Adding in hardware that uses extra die space that will go unused by the vast majority of users just doesn't seem likely to be high on the priority list. If it doesn't increase the die size much or at all, they might certainly add it, but it's going to take a bit longer for more people to adopt 4K displays. One thing that may help is high-end laptops and ultrabooks pushing higher resolutions and leading towards a card outside of a high-end gaming one including a 4K decoder.
 

leoneazzurro

Golden Member
Jul 26, 2016
1,114
1,867
136
If you were going to go with an MCM design why make each chip have such a large bus when you could probably do fine with each die having a smaller bus that results in a combined 384-bit interface? That was part of my argument and I'm still rather skeptical about any claims that future RDNA products that utilize an MCM design will have a total bus size as small as something like 192-bit. If that's using two dies it means that each only has a 96-bit bus. I can't even think of anything that's used a configuration like that before.

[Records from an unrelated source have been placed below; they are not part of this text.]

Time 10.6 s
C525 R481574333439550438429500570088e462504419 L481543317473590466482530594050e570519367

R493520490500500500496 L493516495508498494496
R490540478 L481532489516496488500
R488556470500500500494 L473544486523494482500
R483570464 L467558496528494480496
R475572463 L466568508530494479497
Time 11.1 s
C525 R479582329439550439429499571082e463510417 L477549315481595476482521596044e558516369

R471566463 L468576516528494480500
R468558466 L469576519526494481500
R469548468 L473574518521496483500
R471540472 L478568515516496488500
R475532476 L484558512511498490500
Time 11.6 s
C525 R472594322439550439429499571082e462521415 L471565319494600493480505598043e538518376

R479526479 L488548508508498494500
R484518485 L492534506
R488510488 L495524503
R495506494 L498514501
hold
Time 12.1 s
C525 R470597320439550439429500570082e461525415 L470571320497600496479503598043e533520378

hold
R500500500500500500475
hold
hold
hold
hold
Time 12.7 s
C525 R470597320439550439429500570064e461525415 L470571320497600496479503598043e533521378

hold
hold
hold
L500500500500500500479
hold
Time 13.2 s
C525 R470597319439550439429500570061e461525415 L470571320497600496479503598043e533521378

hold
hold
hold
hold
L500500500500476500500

Because the problem is indeed the total width of the bus, as adding width adds external high frequency signals to be passed from the GPU to the VRAM, and analog parts on the GPU die(s), both solutions being more power hungry than having a smaller bus+cache.
 

Mopetar

Diamond Member
Jan 31, 2011
8,496
7,753
136
Because the problem is indeed the total width of the bus, as adding width adds external high frequency signals to be passed from the GPU to the VRAM, and analog parts on the GPU die(s), both solutions being more power hungry than having a smaller bus+cache.

I know. I'm saying don't do that. If you want a 256-bit bus split it so that each chip has a 128-bit bus. Obviously this can create an issue where some memory modules aren't directly accessible by a particular die, but even the dies of today have fast interconnects in place and it's not too hard to design them to be able to pass requests through each other.

If it were a big problem the obvious solution is an IO die similar to what's used in Zen CPUs.
 

leoneazzurro

Golden Member
Jul 26, 2016
1,114
1,867
136
I know. I'm saying don't do that. If you want a 256-bit bus split it so that each chip has a 128-bit bus. Obviously this can create an issue where some memory modules aren't directly accessible by a particular die, but even the dies of today have fast interconnects in place and it's not too hard to design them to be able to pass requests through each other.

If it were a big problem the obvious solution is an IO die similar to what's used in Zen CPUs.

According to the rumors we will have something similar.